1. The problem statement, all variables and given/known data
Consider the set of operations in the plane that includes rotations by an angle about the origin and reflections about an axis through the origin. Find a matrix representation in terms of 2x2 matrices of the group of transformations (rotations plus reflections) that leaves the snowflake invariant. Is the group Abelian or non-Abelian?

2. Relevant equations
R = [cosθ sinθ]
[-sinθ cosθ]

Reflection so that x → -x:
[-1 0][x] = [-x]
[0 1][y] [y]

Reflection so that y → -y:
[1 0][x] = [x]
[0 -1][y] [-y]

Abelian: A.B = B.A

3. The attempt at a solution
I know that I will be rotating the regular hexagon by increments of 60° so that each time I rotate, the hexagon is invariant. I know that the regular hexagon has 2n = 12 different symmetries, so I will have 12 2x2 matrices in total. I began by constructing my rotated matrices (0°, 60°, 120°, 180°, 240°, and 300°). I know that I will have 6 axes of symmetry to reflect by . . . 3 that stretch from vertex to vertex and 3 that stretch from the midpoint on one side of the hexagon to the opposite.

I think I am finding that this group will be non-Abelian, but I am not sure. I have calculated the 6 matrices for the rotations but am unsure of what to do next. If I reflect each rotation so that the +x values become -x I get 6 matrices, but those are only for the symmetries along the axes from vertex to vertex. This cannot be correct since I am leaving out the symmetries that exist from midpoint to midpoint. How do I correct my approach so that it includes these symmetries?

I have a midterm exam in the class this material appears in tomorrow morning and I know for certain that a problem very similar to this one will be on my exam. I went to my professor for help and he explained the general method for solving it, but I need some extra guidance! I am stuck. Please help!

2. Mar 11, 2015

### RUber

What would you need to rotate by to reflect parallel to the edges? Maybe 1/2 of the angle to get from vertex to vertex?
Reflecting each rotation is not the same as reflecting over a line of symmetry...you need to rotate back when you are done.
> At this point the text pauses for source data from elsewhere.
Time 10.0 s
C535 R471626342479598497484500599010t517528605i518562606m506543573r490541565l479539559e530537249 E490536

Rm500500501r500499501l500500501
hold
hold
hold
In that way, the matrices corresponding to opposing vertices will be redundant, so you will only have 3 (as expected) for the vertex-vertex reflections.

3. Mar 11, 2015

### Dick

I'm not exactly sure what you are asking. But you say you know there are 12 elements in the group. The 6 rotations form an abelian subgroup. If you multiply those by ANY reflection $r$ then you will get all 12 group elements. The other reflections are products of a rotation and $r$. To determine if the group is abelian just check if the rotations commute with $r$.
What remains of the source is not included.